Two years ago, I found myself unexpectedly promoted to rabbit ownership, cornered by my children’s hopeful faces and a tiny, black, lop-eared furball who came to be known as "Buster II Scruffy-Buster".
I’d had rabbits before, with mixed success.
The escape artist, Buster the First, chewer of carpets and furniture, still haunts me.
But this Scruffy Buster was different: a house-trained mountain-rabbit patrolling the backs of couches, the master of his home-made hutch who fought incarceration — bedtime exclusion from living-room to hutch on the back lawn — with sudden, well-timed aggression.
"How come he’s so angry, Dad? my daughter asked one such evening, keeping the pressure on her wounds.
"Sweetheart, he's a male rabbit," I said frankly.
"All he wants to do is run around and get among it with lady rabbits but he can’t because he’s stuck in a hutch all day.
"That’d make anyone a bit toey."
My daughter’s solution was simple of course.
She wanted to get him a lady rabbit.
Our Scruffy Buster was cut down in his prime.
One night last July I picked him up to take him outside and noticed a marble sized lump under his little rabbit-chin.
"Poor little bugger," I thought, "That’ll be an abscess, from a tooth infection.
"That’ll need x-rays and anaesthetic and surgery and antibiotics and it still might not save him."
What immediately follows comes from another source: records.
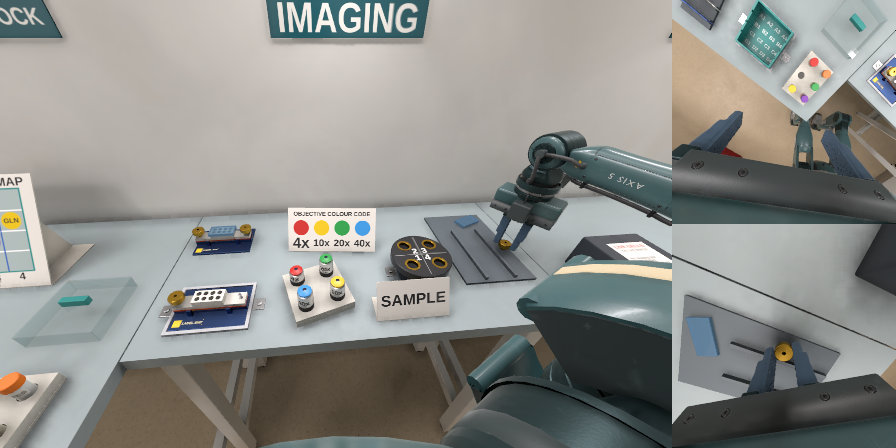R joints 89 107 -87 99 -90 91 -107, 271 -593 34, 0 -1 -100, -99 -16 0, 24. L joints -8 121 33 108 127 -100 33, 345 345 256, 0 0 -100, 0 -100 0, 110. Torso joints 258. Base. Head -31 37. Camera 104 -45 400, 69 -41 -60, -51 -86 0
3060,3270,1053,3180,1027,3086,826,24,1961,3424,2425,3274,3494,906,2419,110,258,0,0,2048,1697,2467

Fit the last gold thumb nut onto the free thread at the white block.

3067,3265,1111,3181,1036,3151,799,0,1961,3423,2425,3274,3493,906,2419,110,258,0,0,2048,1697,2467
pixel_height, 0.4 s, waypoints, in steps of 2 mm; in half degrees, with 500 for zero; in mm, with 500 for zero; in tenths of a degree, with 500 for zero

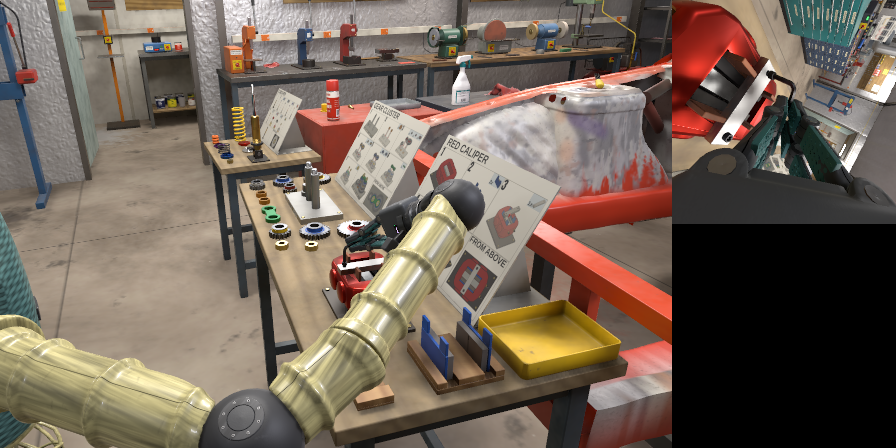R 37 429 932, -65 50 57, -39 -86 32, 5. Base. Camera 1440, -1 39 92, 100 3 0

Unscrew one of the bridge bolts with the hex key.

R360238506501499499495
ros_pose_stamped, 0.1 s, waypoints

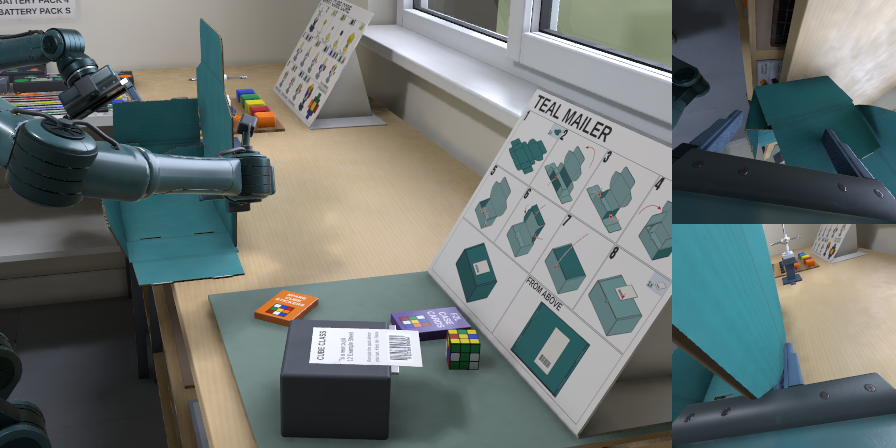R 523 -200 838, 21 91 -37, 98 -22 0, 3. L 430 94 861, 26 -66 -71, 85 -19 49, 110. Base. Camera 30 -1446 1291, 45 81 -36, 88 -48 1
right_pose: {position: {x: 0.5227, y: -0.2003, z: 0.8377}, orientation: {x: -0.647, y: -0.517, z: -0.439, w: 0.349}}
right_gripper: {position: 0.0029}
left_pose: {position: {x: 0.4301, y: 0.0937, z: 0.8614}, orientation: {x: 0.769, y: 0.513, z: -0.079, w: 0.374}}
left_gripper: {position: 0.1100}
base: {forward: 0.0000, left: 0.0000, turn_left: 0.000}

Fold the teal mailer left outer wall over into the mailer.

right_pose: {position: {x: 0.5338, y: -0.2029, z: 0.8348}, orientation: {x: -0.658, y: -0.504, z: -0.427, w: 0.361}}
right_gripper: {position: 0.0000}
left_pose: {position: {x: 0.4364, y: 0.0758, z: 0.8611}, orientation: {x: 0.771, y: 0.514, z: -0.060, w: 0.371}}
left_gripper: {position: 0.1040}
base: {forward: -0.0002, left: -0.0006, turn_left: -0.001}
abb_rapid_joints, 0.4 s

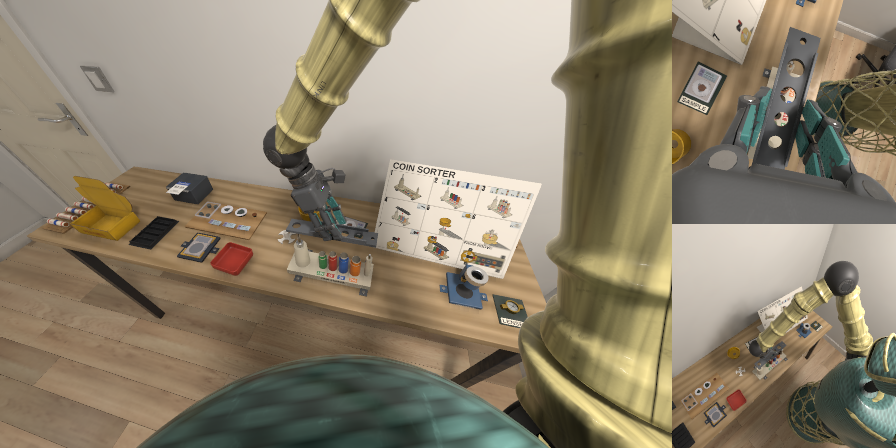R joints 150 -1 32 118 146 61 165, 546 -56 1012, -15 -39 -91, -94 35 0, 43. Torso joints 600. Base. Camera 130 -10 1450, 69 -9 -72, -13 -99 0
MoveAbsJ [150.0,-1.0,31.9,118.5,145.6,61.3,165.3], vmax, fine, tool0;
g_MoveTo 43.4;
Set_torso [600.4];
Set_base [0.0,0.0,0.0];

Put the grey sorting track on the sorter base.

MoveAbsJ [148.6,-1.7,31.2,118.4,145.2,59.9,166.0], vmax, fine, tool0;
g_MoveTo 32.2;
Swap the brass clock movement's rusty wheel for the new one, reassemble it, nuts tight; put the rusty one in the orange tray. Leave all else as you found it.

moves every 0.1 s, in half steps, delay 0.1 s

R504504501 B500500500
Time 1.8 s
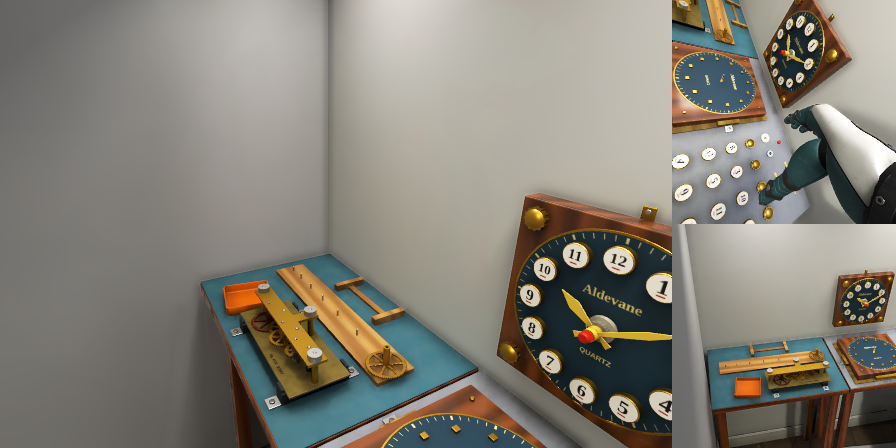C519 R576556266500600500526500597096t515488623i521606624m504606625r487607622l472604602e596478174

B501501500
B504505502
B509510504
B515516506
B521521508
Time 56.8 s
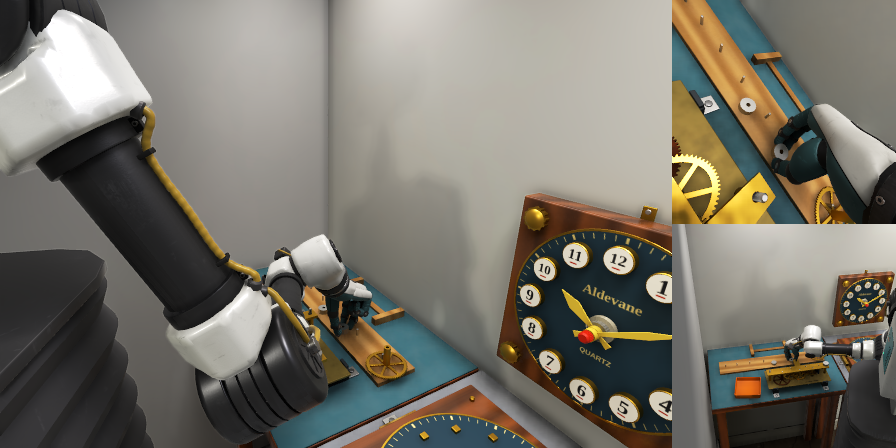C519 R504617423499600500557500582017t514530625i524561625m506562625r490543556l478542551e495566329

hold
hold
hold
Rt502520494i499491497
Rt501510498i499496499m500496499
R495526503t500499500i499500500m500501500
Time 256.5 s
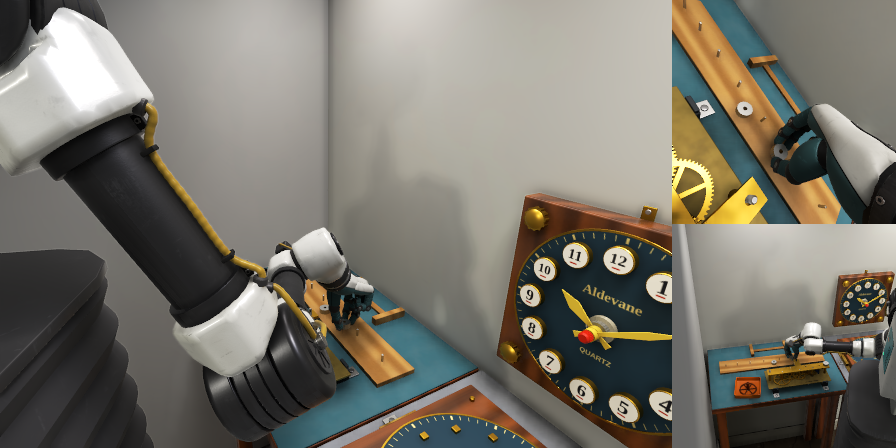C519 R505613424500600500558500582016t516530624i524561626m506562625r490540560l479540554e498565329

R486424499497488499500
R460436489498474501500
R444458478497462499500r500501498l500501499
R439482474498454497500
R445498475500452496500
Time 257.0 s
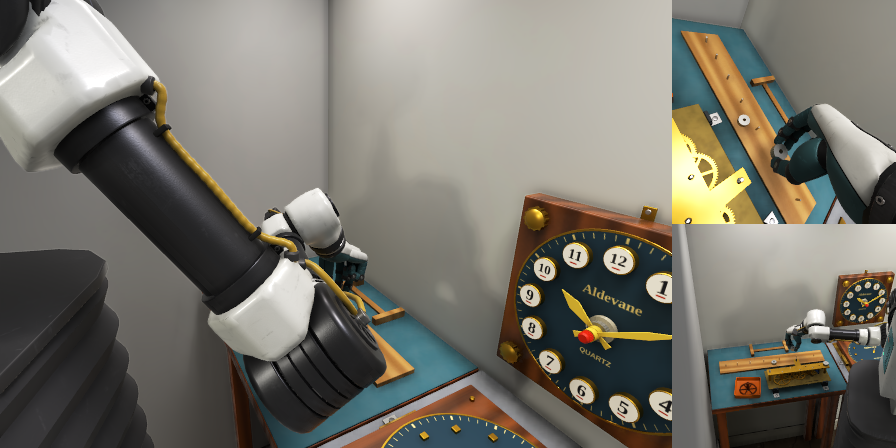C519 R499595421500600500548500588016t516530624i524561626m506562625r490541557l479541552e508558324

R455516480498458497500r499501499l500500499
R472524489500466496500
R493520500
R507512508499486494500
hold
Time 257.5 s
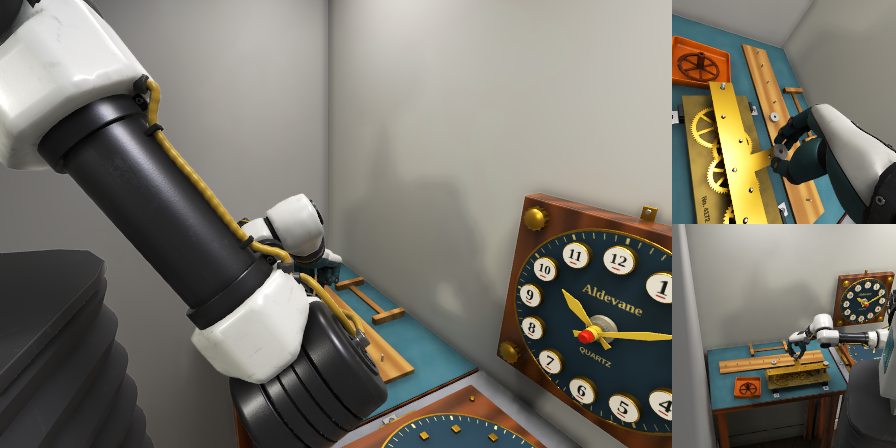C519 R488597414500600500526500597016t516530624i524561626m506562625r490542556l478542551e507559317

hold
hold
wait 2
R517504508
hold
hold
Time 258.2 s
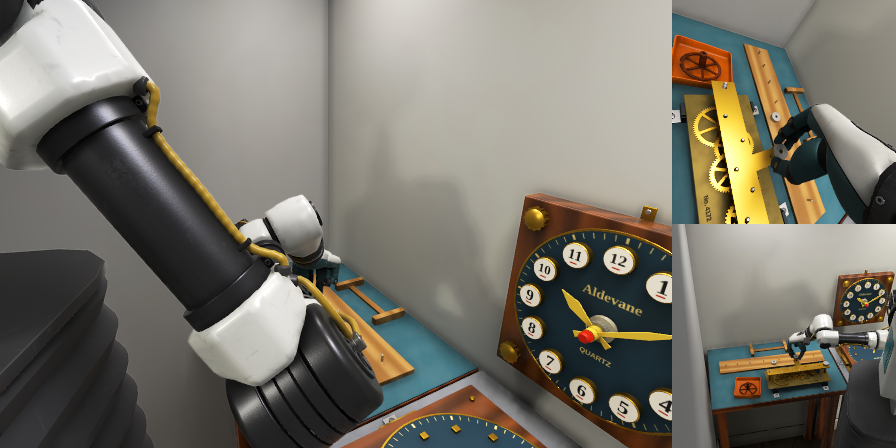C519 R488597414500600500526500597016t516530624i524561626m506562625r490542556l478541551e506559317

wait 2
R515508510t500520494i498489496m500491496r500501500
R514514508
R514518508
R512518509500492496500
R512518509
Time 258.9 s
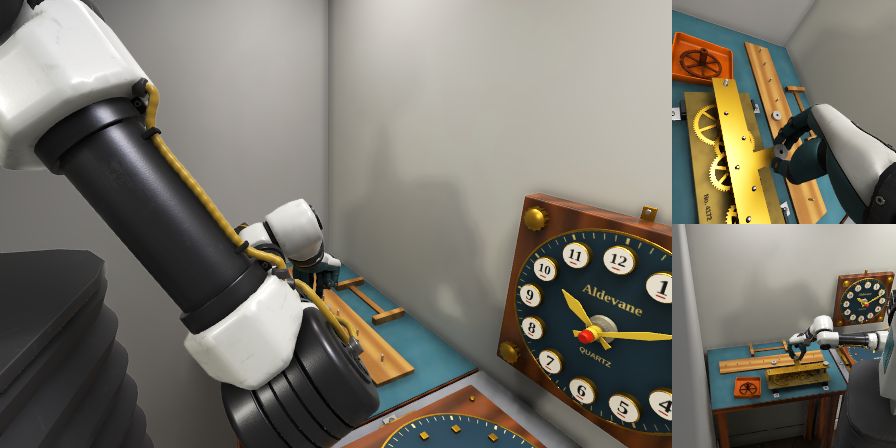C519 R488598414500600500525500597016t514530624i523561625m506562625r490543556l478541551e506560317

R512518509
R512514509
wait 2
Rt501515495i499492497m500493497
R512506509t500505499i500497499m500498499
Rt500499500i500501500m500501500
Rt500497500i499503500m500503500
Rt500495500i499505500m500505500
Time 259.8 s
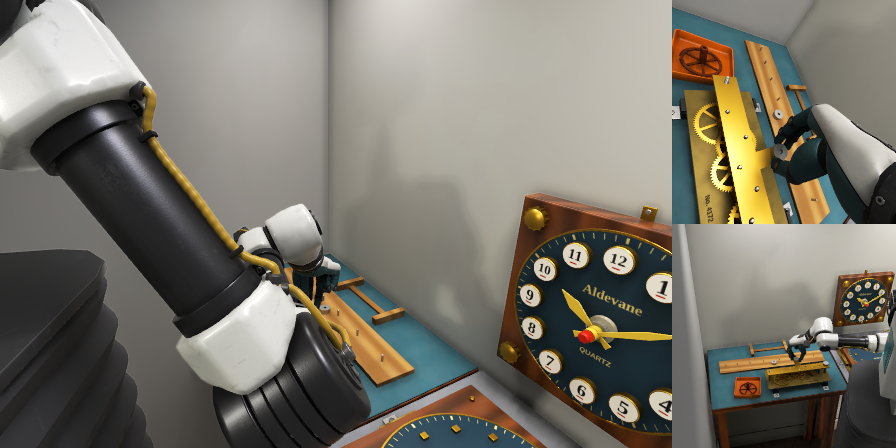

I paid $85 at the first available vets appointment to learn it was an abscess from a tooth infection that would need X-rays, anaesthetic, surgery and antibiotics and still might not save him.
Unfortunately for Buster, the whole point of a rabbit is low-cost, low-maintenance.
We were offered euthanasia for $120 but I said if it came to that I’d do it myself with a round of .22 for 35c but I didn’t gel with that either.
If it were me, I’d choose life with a painful tooth infection, and who knew — maybe it’d resolve itself?
But I wasn’t counting on it, and there was also the sad fact he’d never been able to perform his leporine prerogative.
The following morning I got online and called every pet shop and possible breeder between Invercargill and Timaru.
An Invercargill shop passed my number to a local rabbit owner who called and heard Buster’s story.
We agreed I should take the two-hour drive from Balclutha to meet next day at Elizabeth Park.
The plan was simple: this nice young lady would take Buster home to put among her two lop-eared females.
She’d call when she thought he’d done right by both of them and with any other news, and I’d come and pick him up.
"Two females," I explained to my kids, who understood the situation, "That’ll take his mind off his toothache."
Correspondence followed, describing dubious news the rabbits’ enthusiasm outstripped their competence, and 10 days later a call came to say Buster was no more.
He was in a bag in a freezer for two weeks until we could pick him up.
He’s buried now at the foot of an apple tree, a poignant reminder none of us know the hour nor fashion we shall hop off into the hereafter.
A clear month later, a photo from the Invercargill connection of a rogue black pompom was followed by a flurry of furry arrivals.
No less than eight bouncing bunny-kittens were uncovered, a tribute to Buster and the oversight of a wise breeder.
Seven survive.
More than three months after dropping Buster off we were back to pick up his progeny.
My conditions had been to have the pick of the litter and the short end of the split if there were an odd number.
We took home two chunky, thriving females and my choice, the one who’d been first discovered, the rogue pompom roving the garden like he owned the place, the runt male and only fully black-furred bunny of the lot, exactly like his father.
Notwithstanding the triggering tragedy, the unmitigated and rapid success of the whole harebrained scheme is almost as eerie as having an exact copy of a rabbit now occupying a hutch that was empty for three months.
Anyway, his sisters, each worth up to $200 have moved to my children’s family farm, and I have some bonding to do with this "Buster III, Randy—Buster".